Culture, Nation, and the New Scottish Parliament asserts that while Scotland's new Parliament (1999) is a creation of laws, politics, and economics, some of the forces underpinning it are cultural, therefore constantly alive and insistently creative. Scotland may not be confined by, but has always lived within and moved forward and outward, through its signs and stories. In the moment of the new Parliament, it is time to cast up Scotland's accounts of past and present, and to review the nation's futures. Readers will find the usual signs of Scotland foregrounded, questioned, and re-energized as contributors trace the dynamic toward a Scottish Parliament." (Publisher)
Caroline McCracken-Flesher is Professor of English and Director of the Center for Global Studies at the University of Wyoming where she teaches the novel, the British eighteenth and nineteenth centuries, Scottish literature, and literary theory.
Her monographs include Possible Scotlands: Walter Scott and the Story of Tomorrow (2005) and The Doctor Dissected: A Cultural Autopsy of the Burke and Hare Murders (2012).

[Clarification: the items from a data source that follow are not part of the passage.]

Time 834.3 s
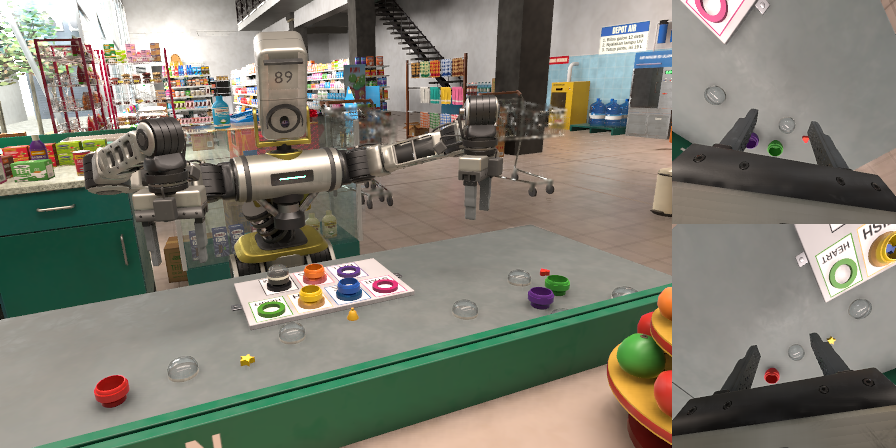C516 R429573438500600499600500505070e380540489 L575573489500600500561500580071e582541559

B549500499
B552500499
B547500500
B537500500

She edited the anthologies Culture, Nation, and the New Scottish Parliament (2005) and Scotland as Science Fiction (2007) and co-edited volumes such as Walter Scott at 250: Looking Forward (2021) and The International Companion to Nineteenth-Century Scottish Literature (2022). She published an edition of Mary Paterson (2015) and is currently editing Robert Louis Stevenson’s Kidnapped and John Gibson Lockhart’s Reginald Dalton for EUP. With Alan Riach, she is developing the Edinburgh Biographical Dictionary of Scottish Writers.